In our 170 angiographic studies, the most common cause of extracranial vasculopathy was arterial dissection. Carotid dissection was seen in 13 patients (7.6%), lower than the previously reported 10% of stroke patients aged
40 years old.42 Two patients were found to have bilateral internal carotid dissection, but no patient had simultaneous carotid and vertebral dissection. In vertebral dissection, De Bray et al43 reported in their series that 44% had extracranial dissection and 56% had intracranial dissection, whereas 38% had bilateral dissection. In our series, 11 patients had vertebral dissection, with 45.5% at the extracranial and 54.5% at the intracranial portion. One patient had extracranial vertebral dissection with bilateral involvement. In artery dissection, only 2 patients had history of traumatic injury. One patient had positive anticardiolipin antibody, 1 had inherited low protein S, 1 had inherited low proteins C and S, and 1 had basilar invagination diagnosed on MRI.
Conclusion
Our study showed a higher prevalence of small-vessel occlusion in Taiwan in contrast to the higher prevalence of large-artery atherosclerosis in western countries. Also, men occupied a higher percentage of young ischemic stroke patients in Asian than in western countries.
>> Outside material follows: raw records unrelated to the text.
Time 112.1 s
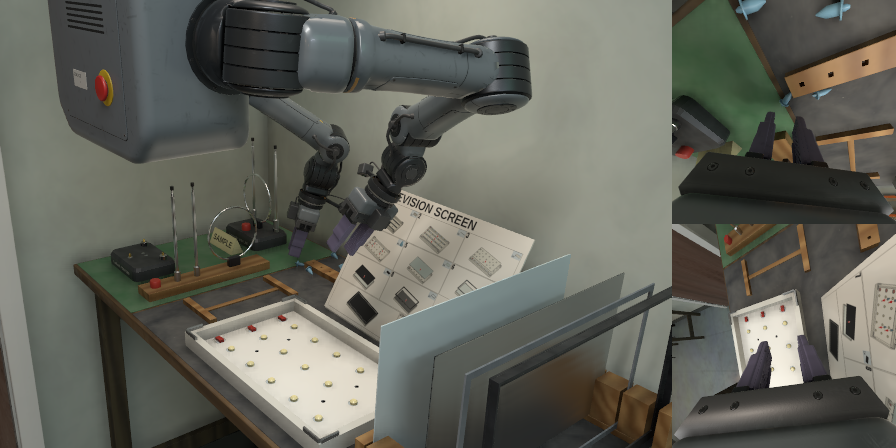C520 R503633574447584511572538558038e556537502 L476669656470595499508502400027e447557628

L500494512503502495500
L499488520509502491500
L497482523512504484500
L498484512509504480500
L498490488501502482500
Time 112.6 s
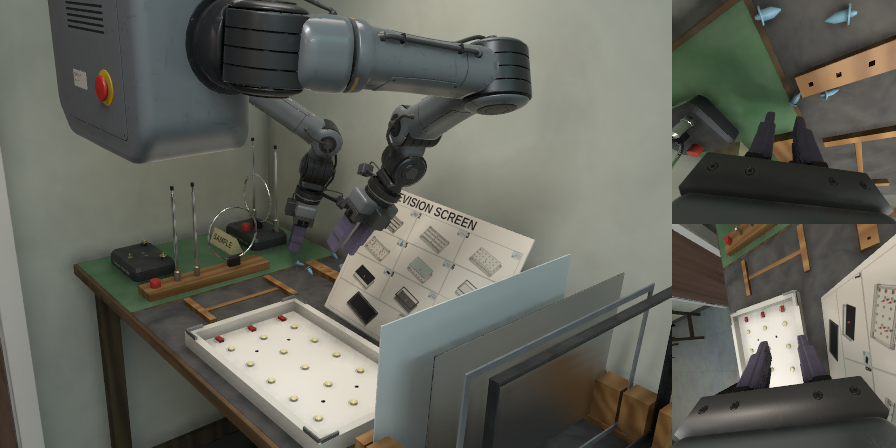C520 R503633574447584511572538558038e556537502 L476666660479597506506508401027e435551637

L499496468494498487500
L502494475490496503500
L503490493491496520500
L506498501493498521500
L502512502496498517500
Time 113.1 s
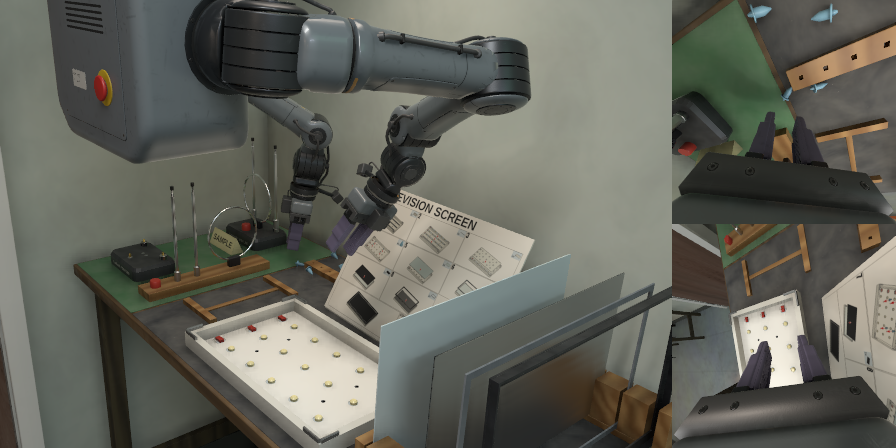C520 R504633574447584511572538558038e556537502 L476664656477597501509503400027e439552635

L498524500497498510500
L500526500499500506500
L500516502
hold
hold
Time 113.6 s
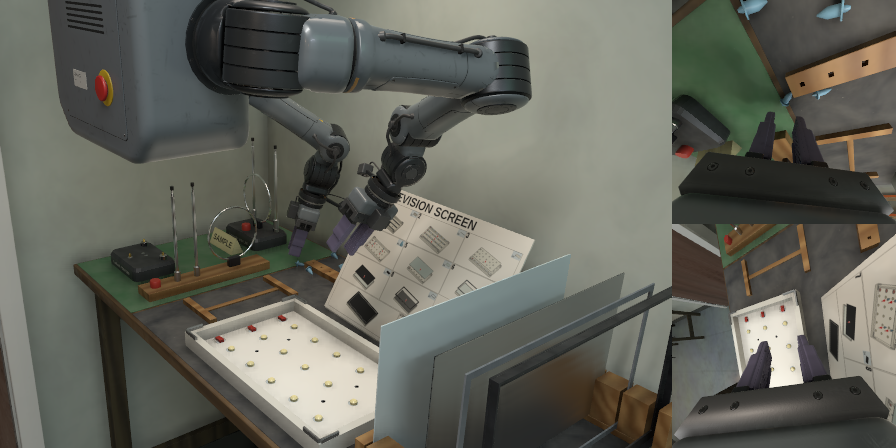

Our study also demonstrated that significant intracranial stenosis is more common in young ischemic stroke patients than extracranial stenosis in both the carotid and vertebrobasilar systems. The most common cause of significant extracranial stenosis is dissection, and the most common cause of significant intracranial stenosis is presumed to be premature atherosclerosis.
Received September 21, 2001; revision received April 1, 2002; accepted April 9, 2002.